A Population-Average, Landmark- and Surface-based (PALS) atlas of human cerebral cortex - PubMed (original) (raw)

A Population-Average, Landmark- and Surface-based (PALS) atlas of human cerebral cortex

David C Van Essen. Neuroimage. 2005.

Abstract

This report describes a new electronic atlas of human cerebral cortex that provides a substrate for a wide variety of brain-mapping analyses. The Population-Average, Landmark- and Surface-based (PALS) atlas approach involves surface-based and volume-based representations of cortical shape, each available as population averages and as individual subject data. The specific PALS-B12 atlas introduced here is derived from structural MRI volumes of 12 normal young adults. Accurate cortical surface reconstructions were generated for each hemisphere, and the surfaces were inflated, flattened, and mapped to standard spherical configurations using SureFit and Caret software.
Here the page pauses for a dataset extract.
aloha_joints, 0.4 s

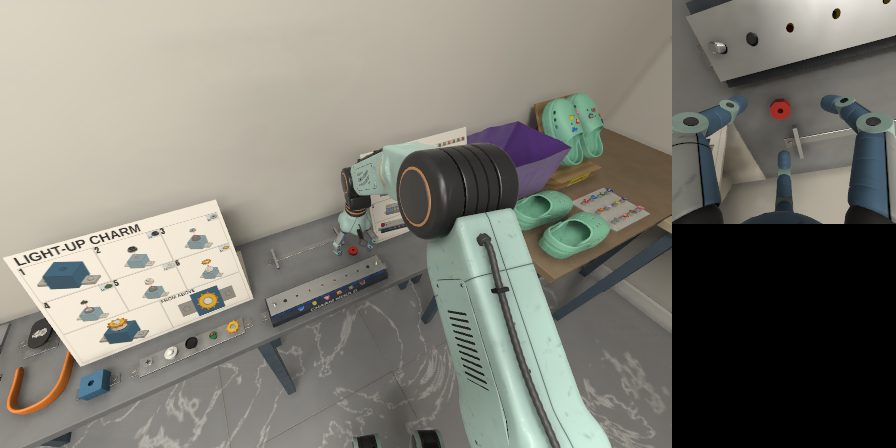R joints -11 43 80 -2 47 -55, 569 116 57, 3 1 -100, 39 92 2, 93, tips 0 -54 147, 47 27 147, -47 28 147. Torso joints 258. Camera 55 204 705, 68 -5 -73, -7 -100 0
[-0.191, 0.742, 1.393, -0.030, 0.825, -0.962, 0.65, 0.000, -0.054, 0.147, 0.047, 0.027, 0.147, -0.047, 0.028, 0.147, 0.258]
A target atlas sphere was generated by averaging selected landmark contours from each of the 24 contributing hemispheres. Each individual hemisphere was deformed to this target using landmark-constrained surface registration. The utility of the resultant PALS-B12 atlas was demonstrated using a variety of analyses. (i) Probabilistic maps of sulcal identity were generated using both surface-based registration (SBR) and conventional volume-based registration (VBR). The SBR approach achieved markedly better consistency of sulcal alignment than did VBR. (ii) A method is introduced for 'multi-fiducial mapping' of volume-averaged group data (e.g., fMRI data, probabilistic architectonic maps) onto each individual hemisphere in the atlas, followed by spatial averaging across the individual maps. This yielded a population-average surface representation that circumvents the biases inherent in choosing any single hemisphere as a target. (iii) Surface-based and volume-based morphometry applied to maps of sulcal depth and sulcal identity demonstrated prominent left-right asymmetries in and near the superior temporal sulcus and Sylvian fissure. Moreover, shape variability in the temporal lobe is significantly greater in the left than the right hemisphere. The PALS-B12 atlas has been registered to other surface-based atlases to facilitate interchange of data and comparison across atlases. All data sets in the PALS-B12 atlas are accessible via the SumsDB database for online and offline visualization and analysis.